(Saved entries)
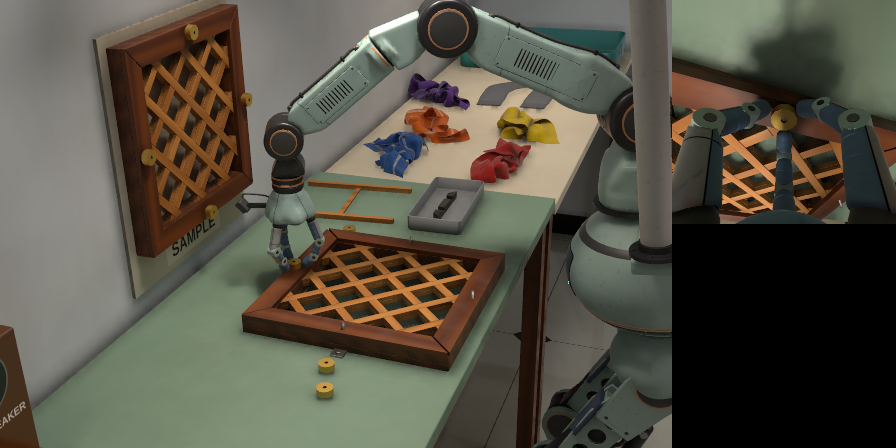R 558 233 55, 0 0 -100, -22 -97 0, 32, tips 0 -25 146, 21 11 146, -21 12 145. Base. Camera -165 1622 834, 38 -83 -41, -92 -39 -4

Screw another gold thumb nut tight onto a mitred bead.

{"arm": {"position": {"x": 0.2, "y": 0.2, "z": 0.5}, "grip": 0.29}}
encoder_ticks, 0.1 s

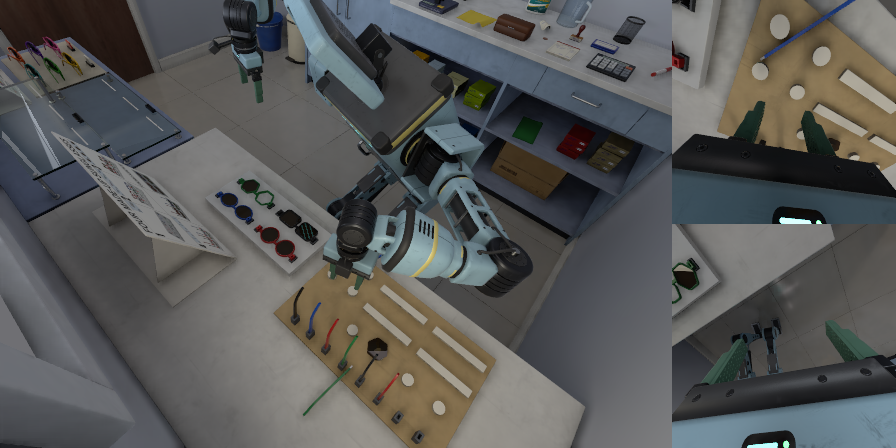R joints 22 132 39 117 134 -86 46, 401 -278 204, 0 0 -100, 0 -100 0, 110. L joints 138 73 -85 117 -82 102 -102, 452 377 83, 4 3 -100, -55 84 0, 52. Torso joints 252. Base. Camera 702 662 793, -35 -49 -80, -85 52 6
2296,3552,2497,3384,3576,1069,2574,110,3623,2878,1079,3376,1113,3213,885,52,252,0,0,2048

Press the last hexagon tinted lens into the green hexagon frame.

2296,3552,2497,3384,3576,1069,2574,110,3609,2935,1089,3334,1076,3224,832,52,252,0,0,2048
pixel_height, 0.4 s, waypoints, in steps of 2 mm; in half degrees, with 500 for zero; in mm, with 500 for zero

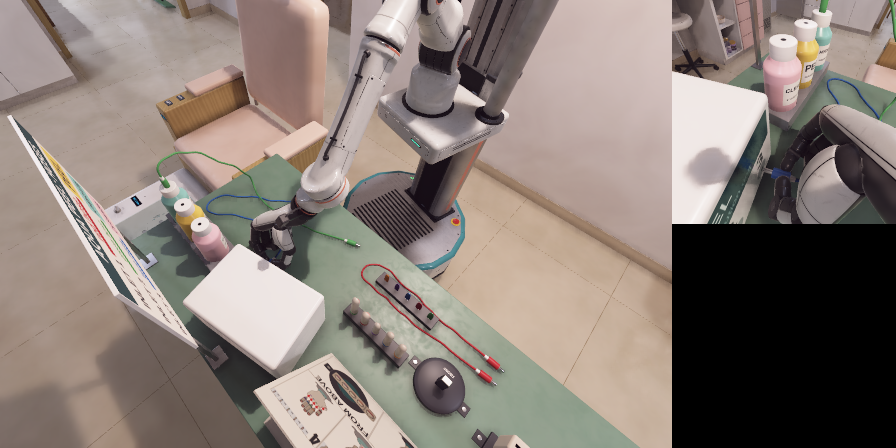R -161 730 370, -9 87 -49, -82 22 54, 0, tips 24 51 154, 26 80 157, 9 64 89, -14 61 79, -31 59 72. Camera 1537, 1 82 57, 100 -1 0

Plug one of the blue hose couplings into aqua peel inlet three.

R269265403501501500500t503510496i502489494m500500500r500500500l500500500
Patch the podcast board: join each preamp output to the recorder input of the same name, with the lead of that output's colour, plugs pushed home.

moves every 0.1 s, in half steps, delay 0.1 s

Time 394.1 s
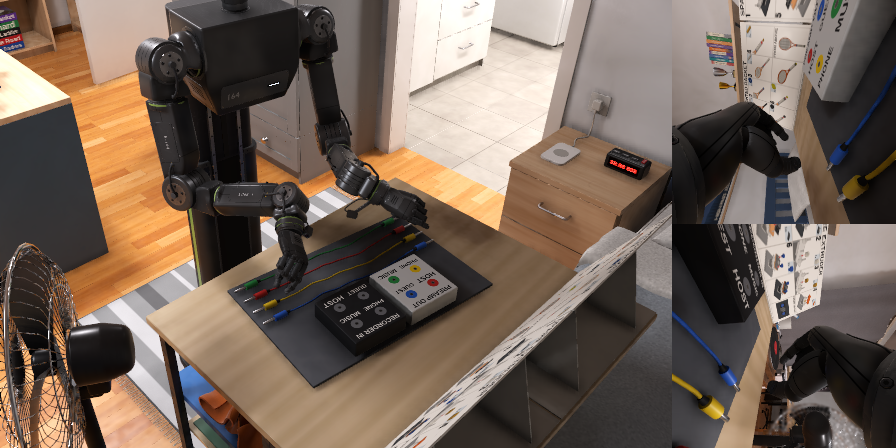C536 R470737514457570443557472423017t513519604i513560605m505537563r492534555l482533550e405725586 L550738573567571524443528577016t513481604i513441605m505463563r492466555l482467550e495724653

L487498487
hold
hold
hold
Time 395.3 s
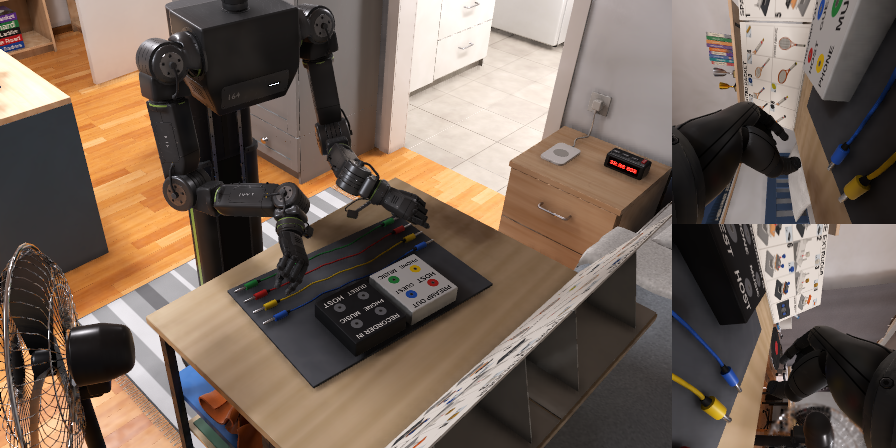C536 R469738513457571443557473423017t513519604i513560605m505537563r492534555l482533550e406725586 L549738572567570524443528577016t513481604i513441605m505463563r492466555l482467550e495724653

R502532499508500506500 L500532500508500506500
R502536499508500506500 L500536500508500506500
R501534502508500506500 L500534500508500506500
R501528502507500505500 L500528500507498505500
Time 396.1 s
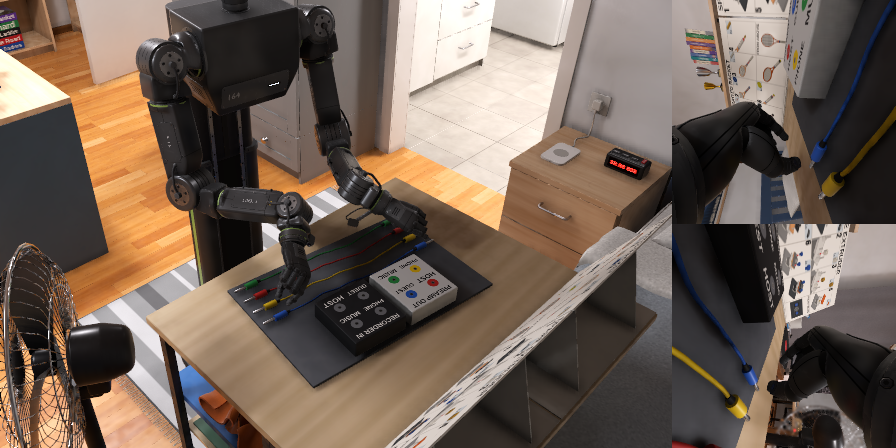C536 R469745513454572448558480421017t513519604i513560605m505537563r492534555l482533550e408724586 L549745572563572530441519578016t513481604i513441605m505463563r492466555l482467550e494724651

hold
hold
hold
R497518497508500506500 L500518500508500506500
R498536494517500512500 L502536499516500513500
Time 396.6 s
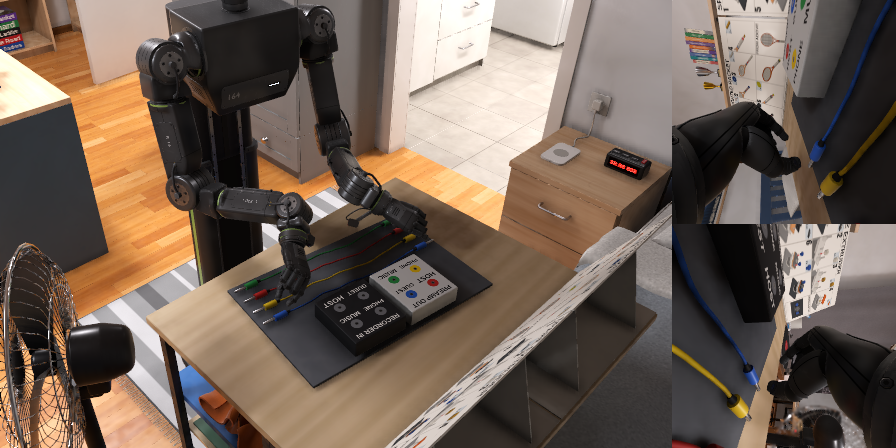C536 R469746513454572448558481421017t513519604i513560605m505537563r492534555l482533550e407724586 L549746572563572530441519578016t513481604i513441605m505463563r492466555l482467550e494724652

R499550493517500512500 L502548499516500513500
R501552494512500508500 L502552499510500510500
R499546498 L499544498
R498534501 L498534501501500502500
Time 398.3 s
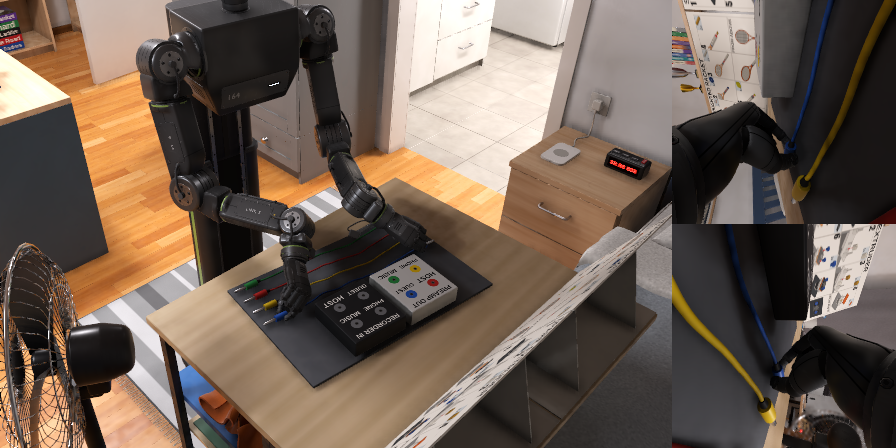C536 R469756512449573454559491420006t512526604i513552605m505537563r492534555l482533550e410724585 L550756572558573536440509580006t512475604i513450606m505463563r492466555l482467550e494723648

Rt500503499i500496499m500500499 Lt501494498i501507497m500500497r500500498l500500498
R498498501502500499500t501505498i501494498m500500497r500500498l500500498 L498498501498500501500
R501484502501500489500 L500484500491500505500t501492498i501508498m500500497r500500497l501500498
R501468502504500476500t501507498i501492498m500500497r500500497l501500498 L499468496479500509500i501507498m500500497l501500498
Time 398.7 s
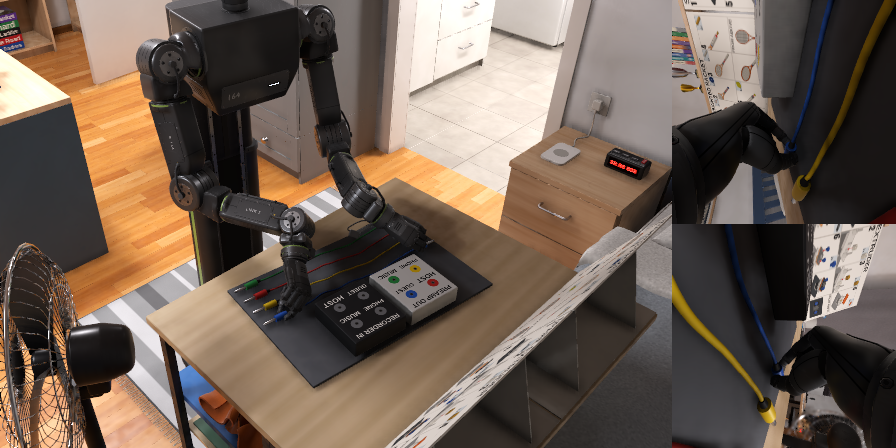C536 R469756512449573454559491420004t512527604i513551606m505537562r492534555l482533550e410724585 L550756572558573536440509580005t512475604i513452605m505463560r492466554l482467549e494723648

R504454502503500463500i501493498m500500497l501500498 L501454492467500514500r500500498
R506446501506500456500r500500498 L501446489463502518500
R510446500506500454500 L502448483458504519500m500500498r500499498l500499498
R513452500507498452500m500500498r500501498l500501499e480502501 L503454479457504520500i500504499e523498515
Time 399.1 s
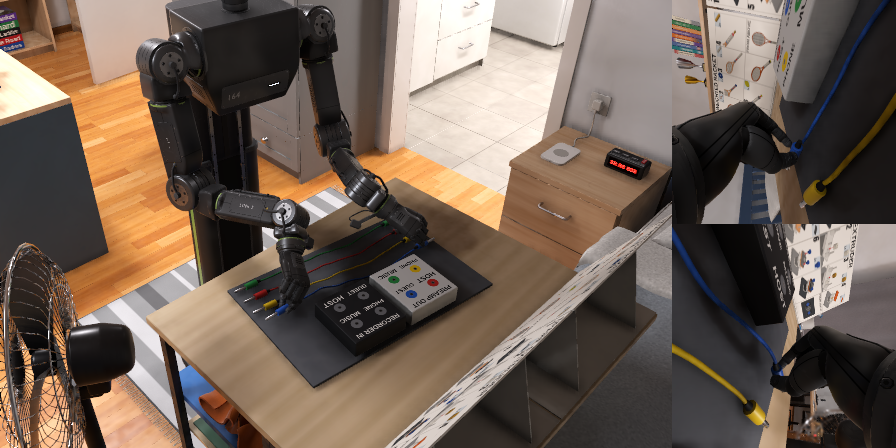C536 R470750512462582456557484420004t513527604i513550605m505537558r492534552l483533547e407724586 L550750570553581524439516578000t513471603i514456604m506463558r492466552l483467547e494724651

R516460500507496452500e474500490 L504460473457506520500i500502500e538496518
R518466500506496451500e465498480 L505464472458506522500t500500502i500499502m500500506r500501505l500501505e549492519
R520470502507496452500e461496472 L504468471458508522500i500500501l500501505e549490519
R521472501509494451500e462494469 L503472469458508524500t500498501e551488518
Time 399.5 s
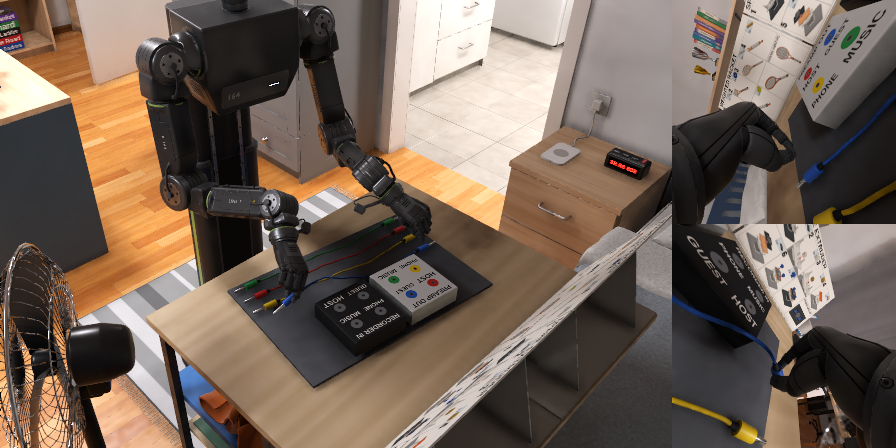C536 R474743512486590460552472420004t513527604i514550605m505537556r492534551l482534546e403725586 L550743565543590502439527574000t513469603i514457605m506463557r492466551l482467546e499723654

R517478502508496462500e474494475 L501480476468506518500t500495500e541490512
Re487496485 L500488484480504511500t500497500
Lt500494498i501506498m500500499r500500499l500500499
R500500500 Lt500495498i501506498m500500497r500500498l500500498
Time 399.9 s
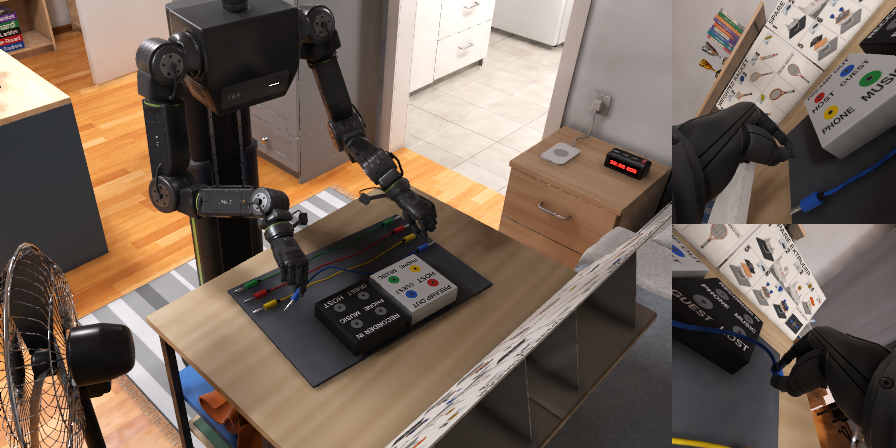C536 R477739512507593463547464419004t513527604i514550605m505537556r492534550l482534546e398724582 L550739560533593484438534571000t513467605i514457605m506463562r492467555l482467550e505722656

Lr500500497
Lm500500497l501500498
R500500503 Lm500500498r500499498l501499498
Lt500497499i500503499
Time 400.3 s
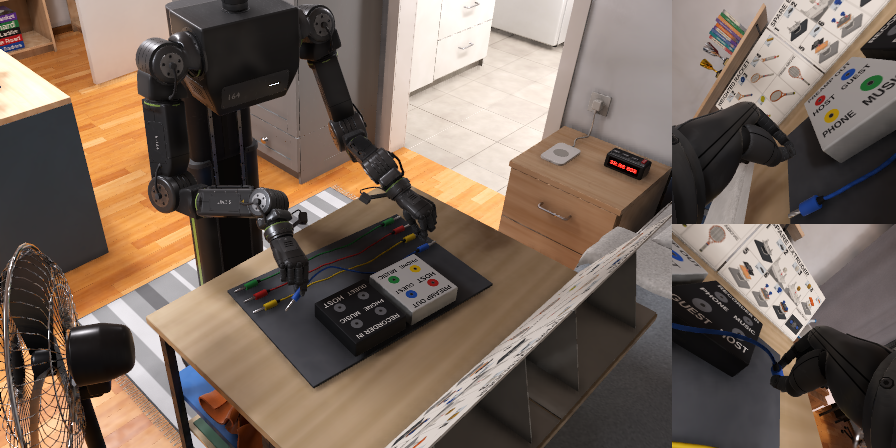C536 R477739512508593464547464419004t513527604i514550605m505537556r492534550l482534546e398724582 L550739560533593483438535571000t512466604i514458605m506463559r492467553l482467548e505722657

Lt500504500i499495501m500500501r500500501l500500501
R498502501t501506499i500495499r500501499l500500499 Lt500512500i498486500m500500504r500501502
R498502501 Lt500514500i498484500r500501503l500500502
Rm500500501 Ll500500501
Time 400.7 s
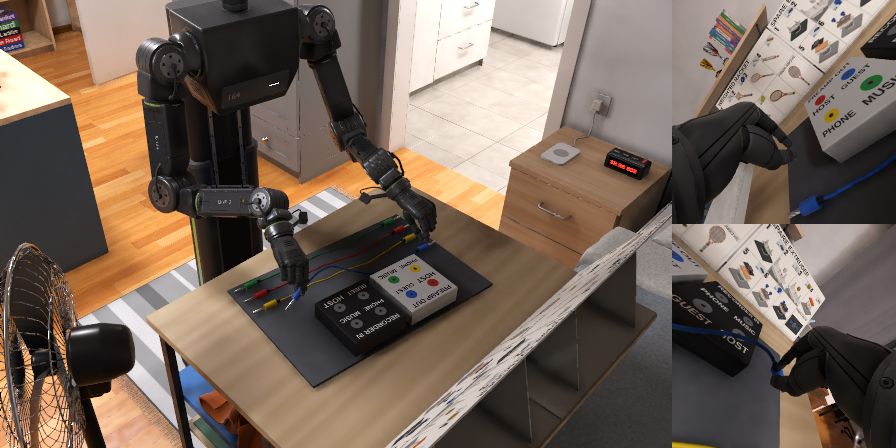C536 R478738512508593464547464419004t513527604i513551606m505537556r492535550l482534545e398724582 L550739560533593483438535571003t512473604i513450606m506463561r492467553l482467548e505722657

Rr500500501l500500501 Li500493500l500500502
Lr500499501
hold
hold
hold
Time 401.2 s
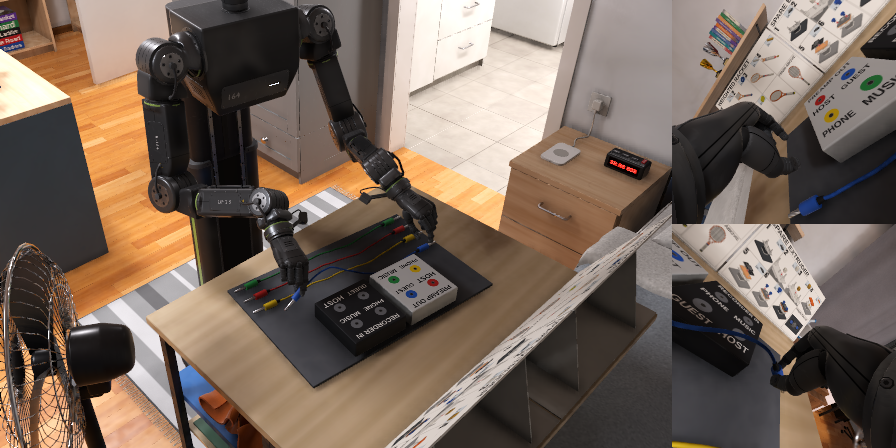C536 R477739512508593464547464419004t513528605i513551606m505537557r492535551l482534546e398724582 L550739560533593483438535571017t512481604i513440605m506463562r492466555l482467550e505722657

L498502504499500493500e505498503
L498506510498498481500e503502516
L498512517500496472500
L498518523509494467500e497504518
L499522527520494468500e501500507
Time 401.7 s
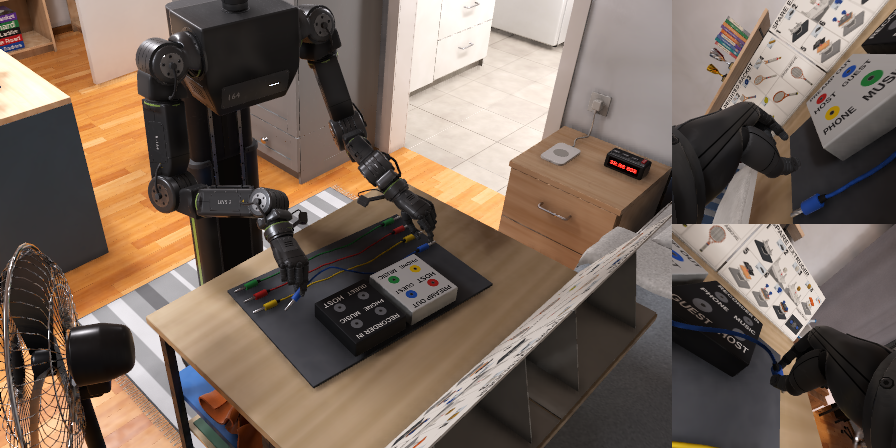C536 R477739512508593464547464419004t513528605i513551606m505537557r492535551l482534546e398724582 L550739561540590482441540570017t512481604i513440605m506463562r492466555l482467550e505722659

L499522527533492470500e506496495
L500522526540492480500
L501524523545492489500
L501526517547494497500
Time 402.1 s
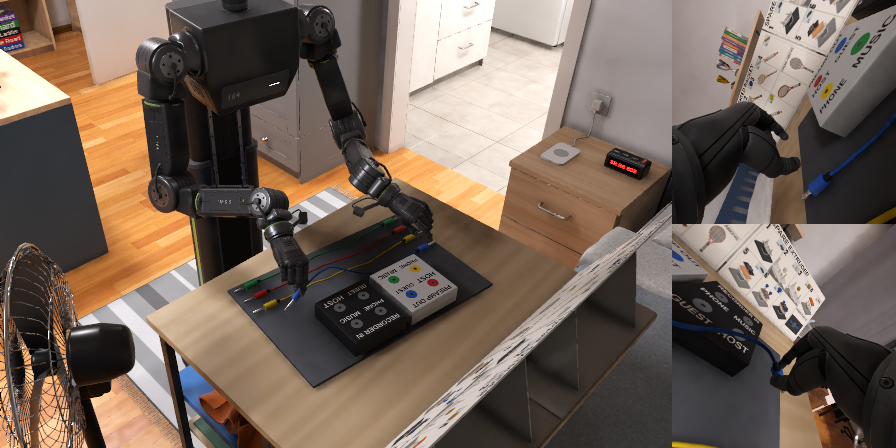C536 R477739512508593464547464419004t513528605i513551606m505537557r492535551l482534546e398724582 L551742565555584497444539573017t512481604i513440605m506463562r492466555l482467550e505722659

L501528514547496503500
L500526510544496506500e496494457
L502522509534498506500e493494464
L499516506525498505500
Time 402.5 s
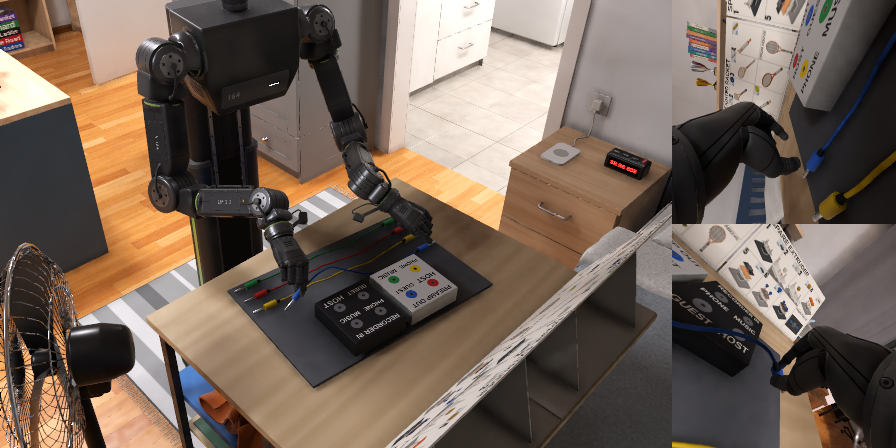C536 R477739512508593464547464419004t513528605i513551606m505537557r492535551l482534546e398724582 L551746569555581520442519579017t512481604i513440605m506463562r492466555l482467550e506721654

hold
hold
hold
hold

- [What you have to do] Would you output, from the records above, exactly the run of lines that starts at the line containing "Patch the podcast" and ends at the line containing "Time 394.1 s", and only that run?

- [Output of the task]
Patch the podcast board: join each preamp output to the recorder input of the same name, with the lead of that output's colour, plugs pushed home.

moves every 0.1 s, in half steps, delay 0.1 s

Time 394.1 s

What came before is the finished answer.